First: What makes something “industrial?” “Digital inkjet?” Or “print?”

The word “industrial” primarily denotes that which is part of a manufacturing process. While the word “digital” derives from counting with fingers or digits, it commonly refers to computer-controlled processes. I define “inkjet” as a digitally controlled process that deposits drops of ink or other material on a substrate without the print head contacting the print surface. While the word “print” derives from the Old French and Latin words for pressing, this article focuses on inkjet and inkjet-like non-contact methods for depositing inks and other materials.

(On-contact methods dominated the early days of print from Mesopotamia before 3000 BCE, where people used cylinders to roll over clay tablets to imprint seals. By about AD 200, folks in China were using woodblock to print paper and cloth. By 1040, Bi Sheng in China made movable type characters in porcelain.

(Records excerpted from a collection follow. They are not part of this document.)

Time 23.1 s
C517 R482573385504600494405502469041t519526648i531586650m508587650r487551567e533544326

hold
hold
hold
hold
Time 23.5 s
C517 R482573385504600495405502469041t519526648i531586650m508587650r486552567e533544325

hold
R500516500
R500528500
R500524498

Metal movable type, first used in Korea around 1230, eventually appeared on the Mainz printing press of Johannes Gutenberg in about 1439. Other printing technologies arrived: etching in about 1515, mezzotint in 1642, aquatint in 1772, lithography in 1796, offset in 1875, and screen printing in about 1910.)

Sir William Thompson, later called Lord Kelvin, acquired the first patent in 1867 for a drop-deposition, inkjet-type device that recorded the Morse code signals received over the Atlantic cable. But it took almost a century for further developments to occur.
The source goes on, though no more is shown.